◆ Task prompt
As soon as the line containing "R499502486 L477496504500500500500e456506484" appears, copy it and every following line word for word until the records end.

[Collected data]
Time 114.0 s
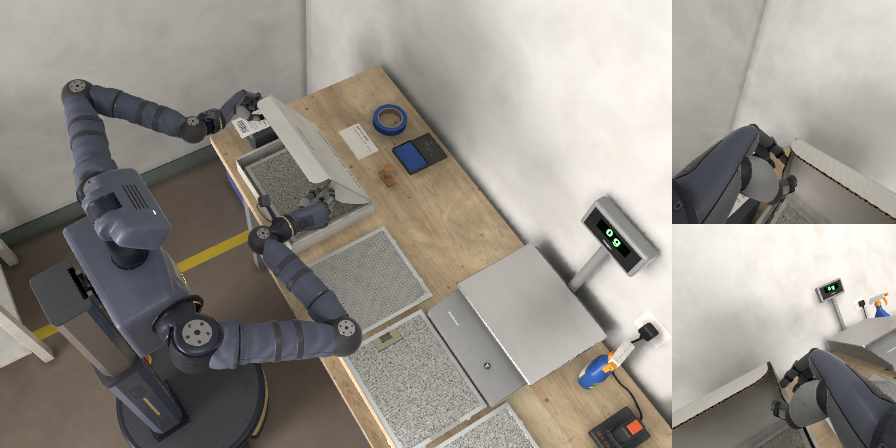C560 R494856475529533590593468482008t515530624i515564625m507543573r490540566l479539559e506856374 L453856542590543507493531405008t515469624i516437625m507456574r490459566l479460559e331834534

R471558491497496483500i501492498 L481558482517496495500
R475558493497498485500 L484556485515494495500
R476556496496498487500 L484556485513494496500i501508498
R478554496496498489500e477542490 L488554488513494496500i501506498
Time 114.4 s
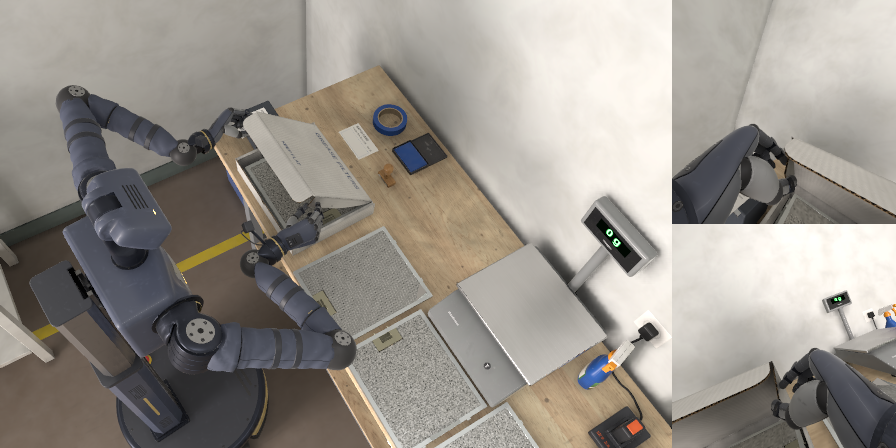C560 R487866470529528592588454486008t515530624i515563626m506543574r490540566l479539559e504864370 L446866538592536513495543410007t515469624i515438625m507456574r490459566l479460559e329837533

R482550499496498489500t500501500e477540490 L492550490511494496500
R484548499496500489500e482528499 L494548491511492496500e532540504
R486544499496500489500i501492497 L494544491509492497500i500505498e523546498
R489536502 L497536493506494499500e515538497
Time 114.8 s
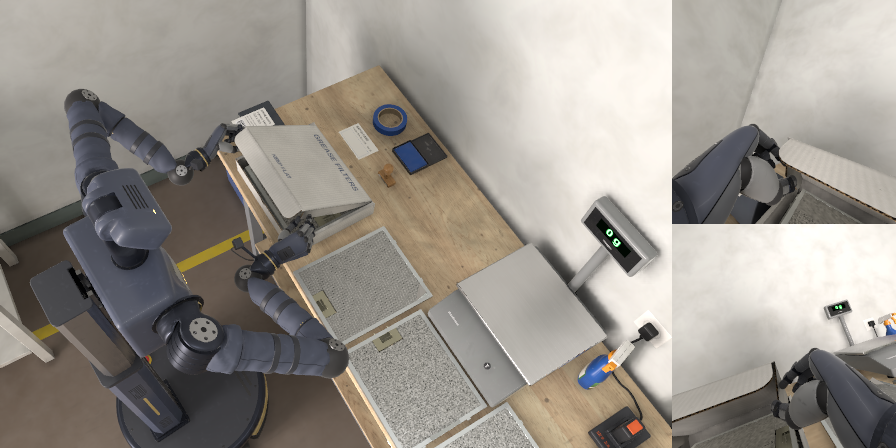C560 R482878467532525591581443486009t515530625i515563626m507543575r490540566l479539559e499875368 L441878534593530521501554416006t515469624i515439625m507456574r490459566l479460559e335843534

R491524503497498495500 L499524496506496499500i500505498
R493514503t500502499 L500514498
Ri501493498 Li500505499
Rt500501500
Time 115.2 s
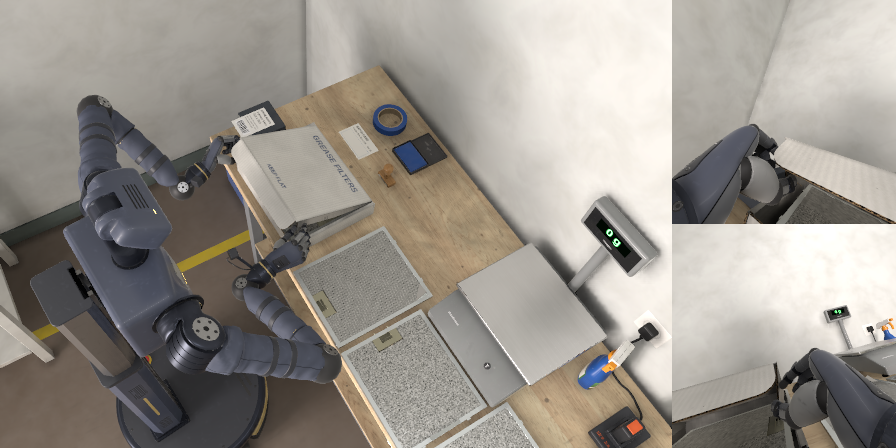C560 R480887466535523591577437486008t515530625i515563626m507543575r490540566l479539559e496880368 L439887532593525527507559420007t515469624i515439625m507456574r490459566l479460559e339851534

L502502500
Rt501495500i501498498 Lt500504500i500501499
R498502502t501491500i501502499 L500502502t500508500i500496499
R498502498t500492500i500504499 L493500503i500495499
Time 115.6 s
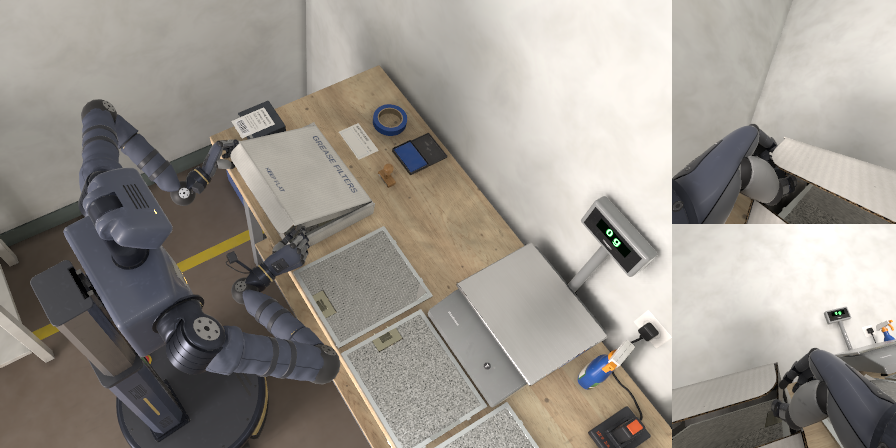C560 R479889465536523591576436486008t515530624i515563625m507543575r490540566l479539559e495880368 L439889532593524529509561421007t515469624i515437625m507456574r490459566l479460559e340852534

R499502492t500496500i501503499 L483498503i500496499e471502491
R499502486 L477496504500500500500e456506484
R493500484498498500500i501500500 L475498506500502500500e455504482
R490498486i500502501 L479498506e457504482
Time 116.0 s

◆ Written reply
R499502486 L477496504500500500500e456506484
R493500484498498500500i501500500 L475498506500502500500e455504482
R490498486i500502501 L479498506e457504482
Time 116.0 s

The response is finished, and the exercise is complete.